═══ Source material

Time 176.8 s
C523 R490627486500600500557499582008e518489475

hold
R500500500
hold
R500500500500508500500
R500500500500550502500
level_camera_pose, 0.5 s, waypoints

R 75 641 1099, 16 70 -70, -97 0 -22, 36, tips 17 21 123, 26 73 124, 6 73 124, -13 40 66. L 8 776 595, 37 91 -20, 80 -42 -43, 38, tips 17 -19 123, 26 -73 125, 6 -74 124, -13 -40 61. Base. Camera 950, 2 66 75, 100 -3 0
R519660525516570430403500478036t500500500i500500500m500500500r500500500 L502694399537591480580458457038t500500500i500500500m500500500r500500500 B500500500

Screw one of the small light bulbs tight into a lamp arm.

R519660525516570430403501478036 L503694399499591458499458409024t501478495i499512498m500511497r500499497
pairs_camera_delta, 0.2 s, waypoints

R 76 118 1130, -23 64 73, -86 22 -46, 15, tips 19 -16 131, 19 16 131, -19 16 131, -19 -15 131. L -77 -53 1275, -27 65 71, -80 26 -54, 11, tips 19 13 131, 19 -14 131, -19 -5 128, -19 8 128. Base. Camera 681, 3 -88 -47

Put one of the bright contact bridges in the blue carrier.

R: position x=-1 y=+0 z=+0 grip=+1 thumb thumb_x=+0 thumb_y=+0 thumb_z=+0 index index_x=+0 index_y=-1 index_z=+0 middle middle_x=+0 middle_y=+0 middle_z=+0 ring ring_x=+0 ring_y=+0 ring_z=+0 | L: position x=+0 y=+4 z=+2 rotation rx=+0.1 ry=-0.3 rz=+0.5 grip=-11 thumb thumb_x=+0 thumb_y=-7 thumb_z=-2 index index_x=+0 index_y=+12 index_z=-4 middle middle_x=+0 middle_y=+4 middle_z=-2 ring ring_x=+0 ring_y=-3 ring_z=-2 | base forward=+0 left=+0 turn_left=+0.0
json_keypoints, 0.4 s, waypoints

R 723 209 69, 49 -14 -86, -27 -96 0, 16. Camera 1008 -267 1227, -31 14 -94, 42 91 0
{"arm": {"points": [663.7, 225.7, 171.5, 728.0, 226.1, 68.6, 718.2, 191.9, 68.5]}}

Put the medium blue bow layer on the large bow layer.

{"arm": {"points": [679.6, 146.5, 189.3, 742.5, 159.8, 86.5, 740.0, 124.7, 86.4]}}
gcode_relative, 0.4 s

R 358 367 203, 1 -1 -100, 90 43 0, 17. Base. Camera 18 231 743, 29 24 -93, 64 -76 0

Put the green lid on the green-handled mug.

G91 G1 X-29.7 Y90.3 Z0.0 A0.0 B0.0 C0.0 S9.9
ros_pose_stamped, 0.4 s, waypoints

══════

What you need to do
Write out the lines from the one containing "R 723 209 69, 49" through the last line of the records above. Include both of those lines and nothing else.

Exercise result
R 723 209 69, 49 -14 -86, -27 -96 0, 16. Camera 1008 -267 1227, -31 14 -94, 42 91 0
{"arm": {"points": [663.7, 225.7, 171.5, 728.0, 226.1, 68.6, 718.2, 191.9, 68.5]}}

Put the medium blue bow layer on the large bow layer.

{"arm": {"points": [679.6, 146.5, 189.3, 742.5, 159.8, 86.5, 740.0, 124.7, 86.4]}}
gcode_relative, 0.4 s

R 358 367 203, 1 -1 -100, 90 43 0, 17. Base. Camera 18 231 743, 29 24 -93, 64 -76 0

Put the green lid on the green-handled mug.

G91 G1 X-29.7 Y90.3 Z0.0 A0.0 B0.0 C0.0 S9.9
ros_pose_stamped, 0.4 s, waypoints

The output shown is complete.